Joe_Groff · September 6, 2024, 11:38pm

Mutex contains an os_unfair_lock on Darwin (but without the separate allocation).

dabrahams · September 6, 2024, 11:55pm

It mostly will be; the point of this exercise is to measure the synchronization overhead.

dmt · September 7, 2024, 12:01am

You need import os.
Synchronization provides you with Mutex.
os provides OSAllocatedUnfairLock.

Beware that the os module is private to Apple OSes and AFAIK isn't shipped to any other platform.
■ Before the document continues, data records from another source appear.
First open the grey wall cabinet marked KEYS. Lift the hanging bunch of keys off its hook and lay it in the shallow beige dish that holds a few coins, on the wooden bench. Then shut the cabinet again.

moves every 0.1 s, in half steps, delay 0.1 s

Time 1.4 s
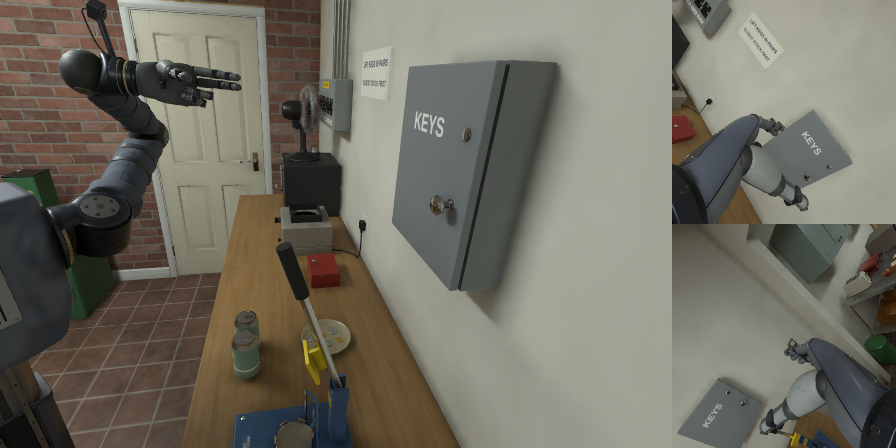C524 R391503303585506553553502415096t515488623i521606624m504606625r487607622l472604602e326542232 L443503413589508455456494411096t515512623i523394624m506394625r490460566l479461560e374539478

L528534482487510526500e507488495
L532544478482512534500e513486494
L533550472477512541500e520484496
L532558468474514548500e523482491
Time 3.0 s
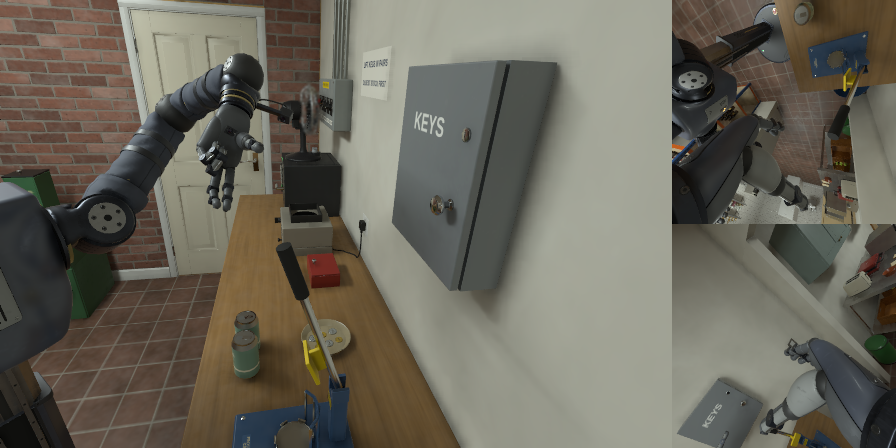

EDIT: Sorry, didn't see your edit before posting

dabrahams · September 7, 2024, 12:07am

@dmt Thanks I figured it out and published another benchmark. It is indeed faster. Is the example you pointed at any more portable? If not, perhaps it's an unfair lock on Apple platforms and a pthread mutex everywhere else.

dmt · September 7, 2024, 12:25am

It's not. It can be used on older versions of macos, but it still relies on Darwin's os_unfair_lock or OSSpinLock.
I see the Mutex implementation for Linux uses futex probably to avoid notifying the kernel when possible.
So I guess to make that solution cross-platform you'd need to reimplement these ll_ prefixed functions and make sure that the size of LowLevelLock matches the size of your underlying primitive.

Slava_Pestov · September 7, 2024, 3:32am

jaleel:

final class MutexCache: Sendable {
    private let _r: Mutex<[Int: Int]> = Mutex([:])
    var r: [Int: Int] {
        get { self._r.withLock { $0 } }
        set { self._r.withLock { $0 = newValue } }
    }

AFAIK this will end up making a copy of the entire dictionary on each update, while holding the lock. A modify coroutine would help here. Otherwise the actor approach will scale better with cache size.

You could also use a read/write lock. That will definitely scale better than an actor.